Funcational annotation
The analytic procedure ideally bifurcate at the starting point according to the investigation strategy: DNA can undergo a PCR-based amplification step to increase the amount of a specific marker gene (e.g. ribosomal RNA) and then subject to Roche 454 sequencing or can be fragmented and prepared into libraries for metagenomics Illumina/SOLiD sequencing.

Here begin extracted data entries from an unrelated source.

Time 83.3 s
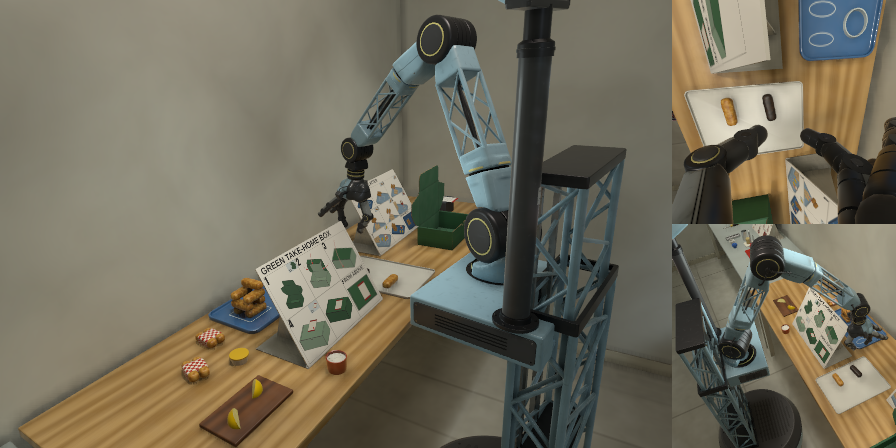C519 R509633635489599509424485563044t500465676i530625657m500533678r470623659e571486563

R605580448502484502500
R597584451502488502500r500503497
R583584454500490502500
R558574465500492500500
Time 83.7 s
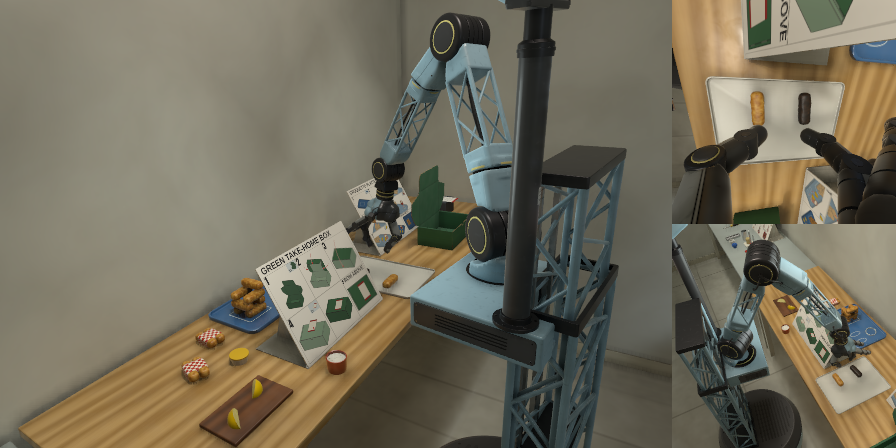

The simplest analytic choice is to map short reads into reference databases such as that maintained by the Ribosomal Database Project for the taxonomy survey via 16S sequencing (1) or into NCBI non-redundant (nr/nt) for environmental microbiome or, in case of gut microbiome surveys, the better-scoped MetaHIT (2). Another possibility is to assemble the short reads into longer contigs using new generation assemblers specific for unevenly distributed reads deriving from the multitude of different microbes represented in the community (3). Their application improves the efficiency of gene finding programs that, even though applicable directly on reads, have a higher level of information to ensure more confident gene identification (4). Once coding sequences have been obtained, their corresponding proteins can be searched in reference functional databases encoding information in the form of HMMs or PSSM from multiple sequence alignments (5) or directly in reference protein sets derived from primary databanks or from genome-derived collections. The first approach leads to a direct identification of associated functions that can be used to identify and score pathways (6) and in the end apply a battery of statistical techniques for sample characterization (7). The second approach can be used to obtain taxonomic and functional distributions (8) and allows to directly feed metabolic pathway identification (9) that in turn can be converted into stoichiometric models (10) for simulating the behaviour of single organisms or the relationships within a community, with the potential of predicting their response to changing environmental conditions.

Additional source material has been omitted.